The Americans and Poles formalized an agreement that over the previous weeks had allowed the CIA the use of a secret prison — a remote villa in the Polish lake district — to interrogate al-Qaeda suspects. The Polish intelligence service had some more funds, and the agency had a solid location for its newest covert operation, according to former CIA officials who spoke on the condition of anonymity to discuss the interrogation program, including previously unreported details about the creation of the agency’s black sites.
The CIA prison in Poland was arguably the most important of all the black sites created by the agency in the wake of the Sept. 11, 2001, attacks. It was the first of a trio in Europe that housed the initial wave of accused Sept. 11 conspirators, and it was where Khalid Sheikh Mohammed, the self-declared mastermind of the attacks, was waterboarded 183 times after his capture.
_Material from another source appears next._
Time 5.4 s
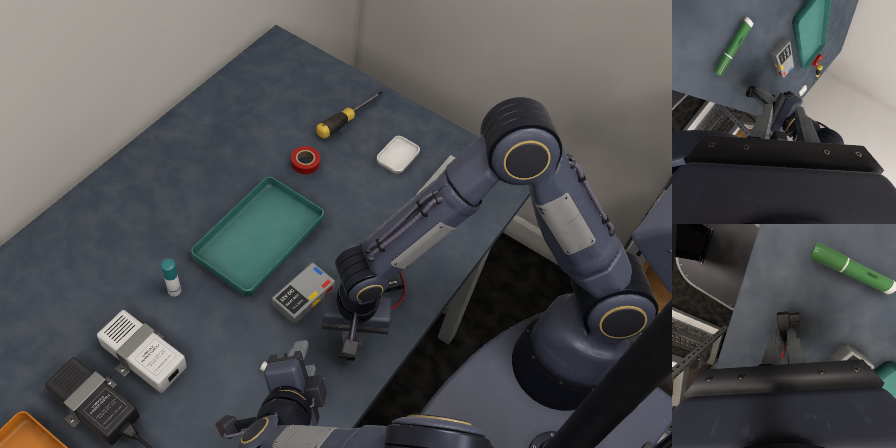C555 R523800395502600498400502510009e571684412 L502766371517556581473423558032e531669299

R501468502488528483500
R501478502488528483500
Much about the creation and operation of the CIA’s prison at a base in one of the young democracies of Central Europe remains cloaked in mystery, matters that are classified as state secrets by the U.S. government. But what happened in Poland more than a decade ago continues to reverberate and the bitter debate about the CIA’s interrogation program is about to be revisited.
The U.S. Senate Select Committee on Intelligence is preparing to release at least portions of an exhaustive 6,00o-page report on the CIA interrogation program, its value in eliciting critical intelligence, and whether Congress was misled about aspects of what the agency was doing.
The treatment of detainees also continues to be a legal issue in the military trials of Mohammed and others at Guantanamo Bay in Cuba.
And in December, the European Court of Human Rights heard arguments that Poland violated international law and participated in torture by accommodating its American ally; a decision is expected this year.
“In the face of Polish and United States efforts to draw a veil over these abuses, the European Court of Human Rights now has an opportunity to break this conspiracy of silence and uphold the rule of law,” said Amrit Singh, a lawyer with the Open Society Justice Initiative that petitioned the court on behalf of a detainee who was held there.